Amyotrophic Lateral Sclerosis (ALS) continues to affect and consume the lives of thousands of people around the world. A new and different therapy that suppresses specific gene expressions is currently being tested as treatment for dogs with Degenerative Myelopathy. Degenerative Myelopathy is a spontaneously occurring adult-onset disorder of the nerves within the dog’s spinal cord.
Dominik Faissler, the lead veterinary neurologist at Tufts University is recorded as saying that adding to the life of the pets by approximately two years will be regarded as a great success. He further added that they would be doing something phenomenal for the pets while at the same time contributing to human medicine.

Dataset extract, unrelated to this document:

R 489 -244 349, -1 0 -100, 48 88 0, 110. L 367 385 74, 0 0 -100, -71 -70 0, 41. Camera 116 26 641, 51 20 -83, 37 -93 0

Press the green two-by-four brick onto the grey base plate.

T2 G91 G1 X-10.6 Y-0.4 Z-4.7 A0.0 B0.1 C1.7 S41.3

Over time, canine degenerative myelopathy causes progressive paralysis in dogs. The most affected breeds are German Shepherds, Bernese mountain dogs, boxers, Rhodesian Ridgebacks and Chesapeake Retrievers. Dogs with this disease begin with loss of coordination of the hind legs and eventually die from breathing failure.
In a press release, a neurologist and leader in ALS research Robert H. Brown Jr., said “In dogs, it turns out there’s a mutation in the SOD1 gene, which normally makes an antioxidant protein that helps protect nerve cells from a variety of cellular stresses and injuries.” He further added that when the SOD1 gene gets mutated, it becomes toxic to the nerves, killing off motor neurons or nerve cells in the dogs in a similar way that the same genetic mutation does in some patients of ALS.
The drug that is currently being tested and studied consists of a single injection of an engineered adenovirus into the spinal fluid. It is designed to transmit deoxyribonucleic acid (DNA) particles across the blood-brain barrier and into the central nervous system (CNS). The DNA particles then “silence” mutated genes which are believed to cause the progressive paralysis observed in dogs suffering from degenerative myelopathy. The modified adenovirus is from a family of viruses that is commonly associated with common cold in humans. The virus in its natural design is able to cross into the CNS. This trait is being exploited by researchers as an agent to deliver the therapy to the defective genes associated with canine degenerative myelopathy.
The study that commenced in December 2016 currently has four dogs enrolled. They are assessed every twelve weeks at which point they undergo testing of their motor and neurological function. The treatment has so far been observed to be safe from initial results of the pilot study. The effectiveness of it in reversing disease cannot be accurately determined yet, however, mice that were genetically modified to have a condition similar to ALS have exhibited encouraging results and responded to the treatment.
A successful study in dogs could eventually lead to clinical trials in humans, says Brown. Studies are ongoing for a similar therapy for SOD1 ALS related and for a mutation found in Huntington’s disease. Such treatments could be employed in future for neurodegenerative and neuromuscular diseases occurring in humans.